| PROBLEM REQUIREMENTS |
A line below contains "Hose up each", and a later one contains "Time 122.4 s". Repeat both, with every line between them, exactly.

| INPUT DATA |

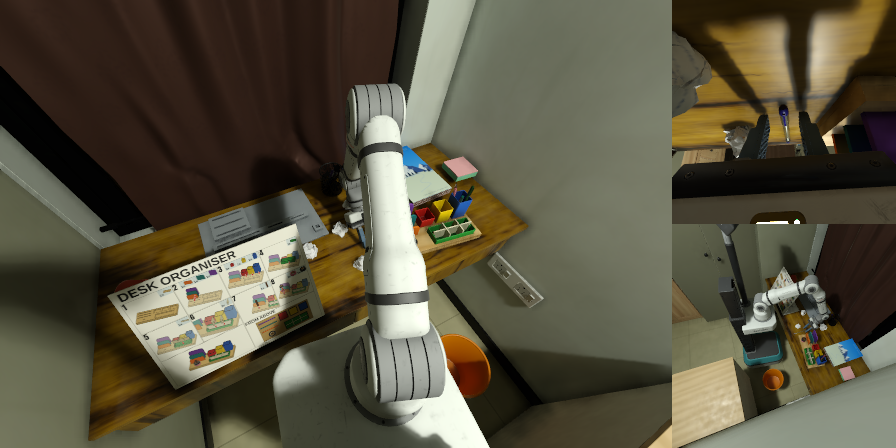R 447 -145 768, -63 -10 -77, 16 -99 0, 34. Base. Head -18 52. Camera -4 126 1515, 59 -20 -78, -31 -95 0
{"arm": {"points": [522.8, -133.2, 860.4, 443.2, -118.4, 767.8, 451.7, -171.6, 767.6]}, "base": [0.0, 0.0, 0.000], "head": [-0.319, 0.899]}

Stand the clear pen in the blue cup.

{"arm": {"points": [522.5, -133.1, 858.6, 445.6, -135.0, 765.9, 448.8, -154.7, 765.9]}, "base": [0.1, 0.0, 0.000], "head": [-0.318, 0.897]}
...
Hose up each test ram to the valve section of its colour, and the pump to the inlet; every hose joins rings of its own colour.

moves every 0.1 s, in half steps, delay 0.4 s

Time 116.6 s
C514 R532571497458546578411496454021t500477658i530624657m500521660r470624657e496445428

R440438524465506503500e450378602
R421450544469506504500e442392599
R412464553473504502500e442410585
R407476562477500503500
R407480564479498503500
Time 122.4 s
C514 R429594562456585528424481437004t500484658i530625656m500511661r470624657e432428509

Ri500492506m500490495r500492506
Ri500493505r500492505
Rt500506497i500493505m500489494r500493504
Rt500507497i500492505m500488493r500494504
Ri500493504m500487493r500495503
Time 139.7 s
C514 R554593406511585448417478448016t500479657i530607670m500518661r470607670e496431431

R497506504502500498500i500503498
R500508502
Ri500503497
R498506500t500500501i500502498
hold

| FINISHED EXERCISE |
Hose up each test ram to the valve section of its colour, and the pump to the inlet; every hose joins rings of its own colour.

moves every 0.1 s, in half steps, delay 0.4 s

Time 116.6 s
C514 R532571497458546578411496454021t500477658i530624657m500521660r470624657e496445428

R440438524465506503500e450378602
R421450544469506504500e442392599
R412464553473504502500e442410585
R407476562477500503500
R407480564479498503500
Time 122.4 s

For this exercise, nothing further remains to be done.